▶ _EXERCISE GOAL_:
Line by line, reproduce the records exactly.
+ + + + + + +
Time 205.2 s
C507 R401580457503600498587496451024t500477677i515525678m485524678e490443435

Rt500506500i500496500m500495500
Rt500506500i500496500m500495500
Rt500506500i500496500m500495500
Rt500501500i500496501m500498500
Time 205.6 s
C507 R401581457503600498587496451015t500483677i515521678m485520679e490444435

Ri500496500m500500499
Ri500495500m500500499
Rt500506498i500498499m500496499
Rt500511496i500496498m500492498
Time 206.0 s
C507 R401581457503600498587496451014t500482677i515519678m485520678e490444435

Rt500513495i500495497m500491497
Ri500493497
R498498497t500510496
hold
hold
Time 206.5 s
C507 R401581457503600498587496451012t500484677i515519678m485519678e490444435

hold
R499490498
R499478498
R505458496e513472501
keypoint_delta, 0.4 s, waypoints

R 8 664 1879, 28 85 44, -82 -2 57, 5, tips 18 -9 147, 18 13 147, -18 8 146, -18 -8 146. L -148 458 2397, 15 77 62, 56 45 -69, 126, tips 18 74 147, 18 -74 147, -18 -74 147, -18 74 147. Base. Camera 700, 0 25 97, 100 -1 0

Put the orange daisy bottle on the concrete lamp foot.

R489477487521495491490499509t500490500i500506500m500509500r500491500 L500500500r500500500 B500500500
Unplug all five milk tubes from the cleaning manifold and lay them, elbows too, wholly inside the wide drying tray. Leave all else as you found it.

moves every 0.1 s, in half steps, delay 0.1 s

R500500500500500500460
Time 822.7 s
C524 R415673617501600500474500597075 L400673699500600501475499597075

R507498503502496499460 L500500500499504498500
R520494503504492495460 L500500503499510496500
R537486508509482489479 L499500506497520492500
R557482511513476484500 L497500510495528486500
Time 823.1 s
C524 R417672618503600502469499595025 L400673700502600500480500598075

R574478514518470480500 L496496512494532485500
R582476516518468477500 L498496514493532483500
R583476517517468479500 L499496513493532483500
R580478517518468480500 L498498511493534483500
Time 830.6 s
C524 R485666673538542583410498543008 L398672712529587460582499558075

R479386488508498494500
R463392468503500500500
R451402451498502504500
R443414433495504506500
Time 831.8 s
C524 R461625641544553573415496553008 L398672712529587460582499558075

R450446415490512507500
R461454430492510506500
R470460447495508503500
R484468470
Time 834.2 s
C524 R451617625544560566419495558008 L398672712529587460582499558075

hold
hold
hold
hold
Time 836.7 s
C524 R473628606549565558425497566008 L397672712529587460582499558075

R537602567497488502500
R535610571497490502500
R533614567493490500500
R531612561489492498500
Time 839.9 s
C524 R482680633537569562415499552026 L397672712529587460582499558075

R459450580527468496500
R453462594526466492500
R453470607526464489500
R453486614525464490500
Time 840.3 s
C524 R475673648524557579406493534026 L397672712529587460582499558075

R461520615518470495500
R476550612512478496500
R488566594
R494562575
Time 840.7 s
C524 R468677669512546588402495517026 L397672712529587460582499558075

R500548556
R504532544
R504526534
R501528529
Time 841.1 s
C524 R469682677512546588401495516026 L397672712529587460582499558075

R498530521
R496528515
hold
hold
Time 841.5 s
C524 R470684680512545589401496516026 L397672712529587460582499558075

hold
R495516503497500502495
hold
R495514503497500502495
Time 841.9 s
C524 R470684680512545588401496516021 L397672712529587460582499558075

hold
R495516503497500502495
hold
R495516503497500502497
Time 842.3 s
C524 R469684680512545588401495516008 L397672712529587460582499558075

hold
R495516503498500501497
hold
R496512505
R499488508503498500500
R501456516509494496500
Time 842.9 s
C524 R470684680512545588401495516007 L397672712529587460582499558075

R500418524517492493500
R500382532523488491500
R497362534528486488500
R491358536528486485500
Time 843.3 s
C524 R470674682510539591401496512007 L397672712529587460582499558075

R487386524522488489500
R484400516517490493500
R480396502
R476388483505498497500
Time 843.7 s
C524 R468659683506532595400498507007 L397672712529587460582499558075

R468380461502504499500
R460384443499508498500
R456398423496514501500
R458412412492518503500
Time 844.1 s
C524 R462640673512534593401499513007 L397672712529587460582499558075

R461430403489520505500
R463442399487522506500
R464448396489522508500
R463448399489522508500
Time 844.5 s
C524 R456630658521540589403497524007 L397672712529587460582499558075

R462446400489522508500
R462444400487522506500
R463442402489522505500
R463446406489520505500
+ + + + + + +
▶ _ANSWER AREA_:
Time 205.2 s
C507 R401580457503600498587496451024t500477677i515525678m485524678e490443435

Rt500506500i500496500m500495500
Rt500506500i500496500m500495500
Rt500506500i500496500m500495500
Rt500501500i500496501m500498500
Time 205.6 s
C507 R401581457503600498587496451015t500483677i515521678m485520679e490444435

Ri500496500m500500499
Ri500495500m500500499
Rt500506498i500498499m500496499
Rt500511496i500496498m500492498
Time 206.0 s
C507 R401581457503600498587496451014t500482677i515519678m485520678e490444435

Rt500513495i500495497m500491497
Ri500493497
R498498497t500510496
hold
hold
Time 206.5 s
C507 R401581457503600498587496451012t500484677i515519678m485519678e490444435

hold
R499490498
R499478498
R505458496e513472501
keypoint_delta, 0.4 s, waypoints

R 8 664 1879, 28 85 44, -82 -2 57, 5, tips 18 -9 147, 18 13 147, -18 8 146, -18 -8 146. L -148 458 2397, 15 77 62, 56 45 -69, 126, tips 18 74 147, 18 -74 147, -18 -74 147, -18 74 147. Base. Camera 700, 0 25 97, 100 -1 0

Put the orange daisy bottle on the concrete lamp foot.

R489477487521495491490499509t500490500i500506500m500509500r500491500 L500500500r500500500 B500500500
Unplug all five milk tubes from the cleaning manifold and lay them, elbows too, wholly inside the wide drying tray. Leave all else as you found it.

moves every 0.1 s, in half steps, delay 0.1 s

R500500500500500500460
Time 822.7 s
C524 R415673617501600500474500597075 L400673699500600501475499597075

R507498503502496499460 L500500500499504498500
R520494503504492495460 L500500503499510496500
R537486508509482489479 L499500506497520492500
R557482511513476484500 L497500510495528486500
Time 823.1 s
C524 R417672618503600502469499595025 L400673700502600500480500598075

R574478514518470480500 L496496512494532485500
R582476516518468477500 L498496514493532483500
R583476517517468479500 L499496513493532483500
R580478517518468480500 L498498511493534483500
Time 830.6 s
C524 R485666673538542583410498543008 L398672712529587460582499558075

R479386488508498494500
R463392468503500500500
R451402451498502504500
R443414433495504506500
Time 831.8 s
C524 R461625641544553573415496553008 L398672712529587460582499558075

R450446415490512507500
R461454430492510506500
R470460447495508503500
R484468470
Time 834.2 s
C524 R451617625544560566419495558008 L398672712529587460582499558075

hold
hold
hold
hold
Time 836.7 s
C524 R473628606549565558425497566008 L397672712529587460582499558075

R537602567497488502500
R535610571497490502500
R533614567493490500500
R531612561489492498500
Time 839.9 s
C524 R482680633537569562415499552026 L397672712529587460582499558075

R459450580527468496500
R453462594526466492500
R453470607526464489500
R453486614525464490500
Time 840.3 s
C524 R475673648524557579406493534026 L397672712529587460582499558075

R461520615518470495500
R476550612512478496500
R488566594
R494562575
Time 840.7 s
C524 R468677669512546588402495517026 L397672712529587460582499558075

R500548556
R504532544
R504526534
R501528529
Time 841.1 s
C524 R469682677512546588401495516026 L397672712529587460582499558075

R498530521
R496528515
hold
hold
Time 841.5 s
C524 R470684680512545589401496516026 L397672712529587460582499558075

hold
R495516503497500502495
hold
R495514503497500502495
Time 841.9 s
C524 R470684680512545588401496516021 L397672712529587460582499558075

hold
R495516503497500502495
hold
R495516503497500502497
Time 842.3 s
C524 R469684680512545588401495516008 L397672712529587460582499558075

hold
R495516503498500501497
hold
R496512505
R499488508503498500500
R501456516509494496500
Time 842.9 s
C524 R470684680512545588401495516007 L397672712529587460582499558075

R500418524517492493500
R500382532523488491500
R497362534528486488500
R491358536528486485500
Time 843.3 s
C524 R470674682510539591401496512007 L397672712529587460582499558075

R487386524522488489500
R484400516517490493500
R480396502
R476388483505498497500
Time 843.7 s
C524 R468659683506532595400498507007 L397672712529587460582499558075

R468380461502504499500
R460384443499508498500
R456398423496514501500
R458412412492518503500
Time 844.1 s
C524 R462640673512534593401499513007 L397672712529587460582499558075

R461430403489520505500
R463442399487522506500
R464448396489522508500
R463448399489522508500
Time 844.5 s
C524 R456630658521540589403497524007 L397672712529587460582499558075

R462446400489522508500
R462444400487522506500
R463442402489522505500
R463446406489520505500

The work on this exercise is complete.